- Born: May 16, 1830 Red River Colony, Canada
- Died: April 11, 1875 (aged 44) St. Clements, Manitoba
- Occupation: Politician

= Thomas Bunn (Manitoba politician) =

Canadian Metis politician, 1830–1875

The Hon. Thomas Bunn (16 May 1830 - 11 April 1875) was a Métis legislator, lawyer, negotiator, landowner, farmer, clerk of the court, and politician in Manitoba. He represented St. Clements from 1870 to 1874 in the Legislative Assembly of Manitoba. He helped usher in the Manitoba Act. He was Secretary of State in the Legislative Assembly of Assiniboia until it was overthrown by the John A. Macdonald government and dissolved eight months after it began. Thomas Bunn was English-Metis to Louis Riel's French, and the two men didn't always agree but were staunch in their resolve to protect the rights of the Metis people. Thomas Bunn made the first motion in the Assembly of Assiniboia.

==Personal life==
Thomas Bunn was born on 16 May 1830 in the Red River Colony. He was the oldest son of Catherine Thomas, the daughter of an HBC governor who went to Hudson Bay as a surgeon in 1789; and John Bunn, a judge, surgeon, coroner, and politician who started his career as an Edinburgh trained surgeon and "filled numerous public offices with distinction and proved that fine judges need not be lawyers." (“Law, Life, and Government at Red River, Vol. 2, General Quarterly.) The British Medical Association paid homage to John Bunn 70 years after his death.

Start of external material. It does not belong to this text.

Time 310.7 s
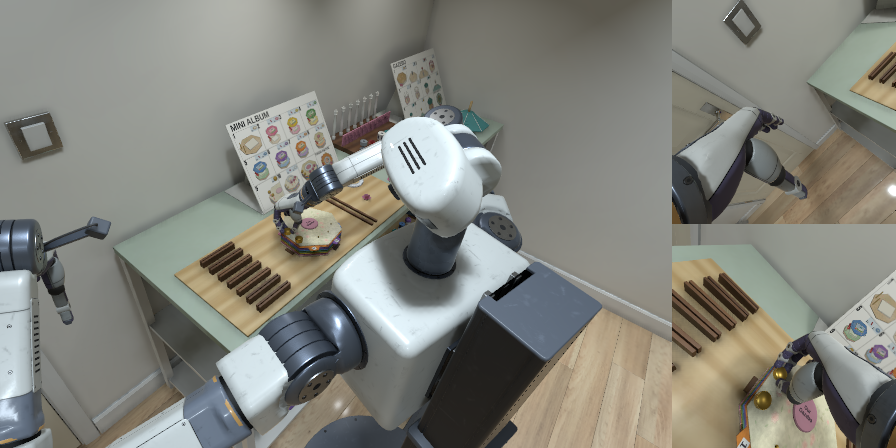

In 1854, Bunn moved to the Rural Municipality of St. Andrews and married Isabella Clouston, who died in 1857; the pair had two children. Bunn married again, in 1859, to Rachel Harriot and they had eight children. Two years later, he resettled in Mapleton. He was a farmer throughout his time in the Red River Colony. He was a member of the Church of England and a Freemason. Bunn died on 11 April 1875. A road in St. Andrew's was named after Bunn and his former residence has been declared a provincial heritage site.

==Public career==
Bunn was a clerk for the Council and Quarterly Court of Assiniboia from 1865 to 1869 and was then appointed to the council in January 1868. He became council's executive officer on 17 December 1869 and remained as such until the council was dissolved in 1870.

Thomas Bunn chaired an open-air meeting of approximately 500 Red River citizens in minus twenty degree weather, so that all could listen to Donald Alexander Smith, an emissary of Canada to the Red River Colony, on 19 and 20 January 1870.

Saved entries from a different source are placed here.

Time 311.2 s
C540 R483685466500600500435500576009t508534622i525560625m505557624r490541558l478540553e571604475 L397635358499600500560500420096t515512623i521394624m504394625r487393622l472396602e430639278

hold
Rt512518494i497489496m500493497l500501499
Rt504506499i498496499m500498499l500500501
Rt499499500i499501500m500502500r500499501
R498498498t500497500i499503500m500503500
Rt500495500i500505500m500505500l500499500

Following the meeting, a committee was formed to organize the election of a convention to negotiate with the Canadian government. Bunn was named to that committee and, in the subsequent election, was made the English-speaking delegate of the Rural Municipality of St. Clements (now Mapleton) to the Provisional Government of Manitoba. He held that post until 24 June 1870. The convention worked from 27 January to 3 February 1870 and created the Provisional Government, whose head of state, Louis Riel, named Bunn as secretary of state.

Thomas Bunn made the first motion in the Assembly of Assiniboia.

"That the Government of England, the Canadian Government, and the Hudson Bay Company, have ignored our rights as British subjects, when they entered into arrangements on the subject of the transfer of the Government of the North- West to the Dominion of Canada; without consulting the wishes of the people of the North-West Territory."

Thomas Bunn and two others recorded in a journal what they personally considered to be most interesting or important during the sessions of the Legislative Assembly of Assiniboia Debates.

Canadian military forces under Colonel Garnet Wolseley reached Fort Garry on 24 August 1870 and deposed the Provisional Government. Bunn survived the fall of the Provisional Government and began studying law. He was elected in December 1870 to the Legislative Assembly of Manitoba in the province's first general election and called to the bar in 1871. Bunn was made a clerk for Manitoba's First General Quarterly Court on 16 May 1871.